Hello, everyone! You may be wondering how that mess right there came to be. Well, let me shed some light on your query.


See that organism. It is known as "Saturation Sterilizer". It's an organism designed to beat the "Sterilization" challenge with a 100% success rate! The one on the left is the main organism, and the organism on the right is a "subspawner". The off-white devorocytes on the main organism produce the subspawners. The off-green keratinocyte spawns single devorocytes that become simple swimmers that produce additional devorocyte eggs. The swimmers cannot sustain themselves long enough alone, which is why the spawner and sub-spawner are very powerful churning up more swimmers.

The initial cell is placed.

It immediately divides into a "photocyte and a buoyocyte" pair in order to keep lit.

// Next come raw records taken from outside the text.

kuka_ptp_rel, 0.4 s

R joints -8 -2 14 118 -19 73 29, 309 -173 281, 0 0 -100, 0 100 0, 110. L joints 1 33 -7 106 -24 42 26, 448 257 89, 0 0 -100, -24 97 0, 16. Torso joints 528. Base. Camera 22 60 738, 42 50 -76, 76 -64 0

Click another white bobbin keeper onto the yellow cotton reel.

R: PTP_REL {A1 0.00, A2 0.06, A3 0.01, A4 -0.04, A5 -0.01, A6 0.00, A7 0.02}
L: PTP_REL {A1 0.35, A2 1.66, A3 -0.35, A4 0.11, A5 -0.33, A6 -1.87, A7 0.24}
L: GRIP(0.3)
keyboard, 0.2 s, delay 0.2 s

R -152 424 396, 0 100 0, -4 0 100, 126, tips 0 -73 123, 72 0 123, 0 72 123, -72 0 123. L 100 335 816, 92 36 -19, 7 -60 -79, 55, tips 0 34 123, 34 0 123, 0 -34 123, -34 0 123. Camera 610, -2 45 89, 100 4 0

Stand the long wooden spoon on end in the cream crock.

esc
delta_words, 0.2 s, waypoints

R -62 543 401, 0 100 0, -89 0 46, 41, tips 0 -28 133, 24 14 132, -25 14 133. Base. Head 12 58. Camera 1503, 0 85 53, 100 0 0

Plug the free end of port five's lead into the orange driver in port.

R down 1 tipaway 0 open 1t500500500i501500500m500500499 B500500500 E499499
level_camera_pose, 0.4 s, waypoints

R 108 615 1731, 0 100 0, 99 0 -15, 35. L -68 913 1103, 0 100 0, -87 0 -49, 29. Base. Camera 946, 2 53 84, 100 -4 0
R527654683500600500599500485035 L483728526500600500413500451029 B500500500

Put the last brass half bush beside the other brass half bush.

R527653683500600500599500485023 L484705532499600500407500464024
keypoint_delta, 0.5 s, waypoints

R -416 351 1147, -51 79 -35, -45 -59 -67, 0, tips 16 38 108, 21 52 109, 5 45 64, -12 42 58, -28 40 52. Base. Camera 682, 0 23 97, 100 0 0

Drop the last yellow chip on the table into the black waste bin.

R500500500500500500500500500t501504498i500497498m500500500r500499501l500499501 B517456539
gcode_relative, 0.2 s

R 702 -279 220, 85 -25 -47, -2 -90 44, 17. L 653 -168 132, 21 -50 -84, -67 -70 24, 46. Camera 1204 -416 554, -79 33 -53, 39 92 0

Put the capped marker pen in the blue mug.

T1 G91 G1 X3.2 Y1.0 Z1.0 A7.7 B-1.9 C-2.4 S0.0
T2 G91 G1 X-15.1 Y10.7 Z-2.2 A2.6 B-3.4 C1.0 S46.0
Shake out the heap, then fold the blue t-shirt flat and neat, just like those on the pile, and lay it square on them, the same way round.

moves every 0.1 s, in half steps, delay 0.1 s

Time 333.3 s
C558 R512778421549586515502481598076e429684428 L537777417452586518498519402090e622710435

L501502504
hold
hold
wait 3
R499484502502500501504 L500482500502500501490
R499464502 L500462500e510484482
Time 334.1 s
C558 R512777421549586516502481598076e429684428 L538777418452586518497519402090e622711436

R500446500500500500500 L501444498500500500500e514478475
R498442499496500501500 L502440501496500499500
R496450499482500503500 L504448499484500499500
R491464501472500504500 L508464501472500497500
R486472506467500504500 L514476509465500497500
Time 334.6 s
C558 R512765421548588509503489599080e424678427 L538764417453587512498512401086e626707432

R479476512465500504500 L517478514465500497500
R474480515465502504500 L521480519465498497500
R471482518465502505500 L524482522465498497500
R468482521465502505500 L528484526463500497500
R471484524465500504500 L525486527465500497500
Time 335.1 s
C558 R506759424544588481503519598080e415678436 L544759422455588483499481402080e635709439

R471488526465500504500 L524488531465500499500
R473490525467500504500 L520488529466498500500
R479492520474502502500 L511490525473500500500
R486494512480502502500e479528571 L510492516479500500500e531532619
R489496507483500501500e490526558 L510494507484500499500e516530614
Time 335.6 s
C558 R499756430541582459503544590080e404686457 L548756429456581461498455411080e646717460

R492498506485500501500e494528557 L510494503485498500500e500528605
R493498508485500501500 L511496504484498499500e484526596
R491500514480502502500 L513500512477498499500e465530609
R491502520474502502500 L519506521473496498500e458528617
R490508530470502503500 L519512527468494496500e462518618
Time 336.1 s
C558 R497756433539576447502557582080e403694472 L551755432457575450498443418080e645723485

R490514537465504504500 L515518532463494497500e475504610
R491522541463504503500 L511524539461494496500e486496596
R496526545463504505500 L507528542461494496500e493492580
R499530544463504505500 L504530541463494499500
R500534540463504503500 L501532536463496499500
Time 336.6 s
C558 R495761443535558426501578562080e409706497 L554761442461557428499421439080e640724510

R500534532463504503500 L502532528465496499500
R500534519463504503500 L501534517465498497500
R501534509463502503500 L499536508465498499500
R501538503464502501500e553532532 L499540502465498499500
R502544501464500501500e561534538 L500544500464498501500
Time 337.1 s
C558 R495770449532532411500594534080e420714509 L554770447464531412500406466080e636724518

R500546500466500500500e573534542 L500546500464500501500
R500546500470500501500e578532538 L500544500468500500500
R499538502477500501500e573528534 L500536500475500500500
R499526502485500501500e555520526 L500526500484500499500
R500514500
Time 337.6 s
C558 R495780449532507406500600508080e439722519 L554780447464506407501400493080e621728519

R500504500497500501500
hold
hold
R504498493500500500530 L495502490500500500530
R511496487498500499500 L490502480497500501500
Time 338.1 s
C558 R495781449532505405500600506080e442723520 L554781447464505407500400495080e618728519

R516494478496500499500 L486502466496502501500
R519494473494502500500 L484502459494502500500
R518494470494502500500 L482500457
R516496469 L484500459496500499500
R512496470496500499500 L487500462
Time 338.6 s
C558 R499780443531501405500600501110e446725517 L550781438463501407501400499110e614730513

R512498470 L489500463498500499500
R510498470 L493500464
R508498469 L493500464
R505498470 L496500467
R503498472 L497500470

The photocyte splits into a keratinocyte and another photocyte that immediately splits again into the two photocytes seen here.

The photocytes produce additional buoyocytes that have priority in order to split into...

...wait for it...

...this. It's too heavy to float, but the photocytes generate enough chemical energy to...

...allow a few more buoyocytes to form and bring the organism back up!


The off-green keratinocyte is spawning by now. Any red swimmers that venture close to the devorocytes expedite the spawning of large keratinocytes that quickly become photo-buoy-keratin units that grow into subspawners.

Since the goal is to clean the plate, the main organism does not self-replicate; it only produces simple swimmer devorocytes and the subspawners. The subspawners only spawn the devorocytes. As a result, the main organism eventually dies out, preventing more subspawners from forming. The subspawners die out, and then only the swimmers are left. The swimmers are tweaked so that they don't self-sustain their population, and the plate is left spotless (unless you consider the nutrient specks to be spots


The main organism is so effective, it spawns so many subspawners that they end up pushing it downward. The subspawners dropping devorocytes to "feed" the main organism isn't helping, either.


Very quickly, this organism goes from a single cell to almost 600 in a short time, smothering the red cells into submission.

In conclusion, I have designed the ultimate sterilization organism. I have tweaked it very carefully to ensure it has a 100% flawless success rate in completing the "Sterilization" challenge. As long as the initial cell is close enough to the light in order to divide the photocyte attached to the buoyocyte, a victory is certain.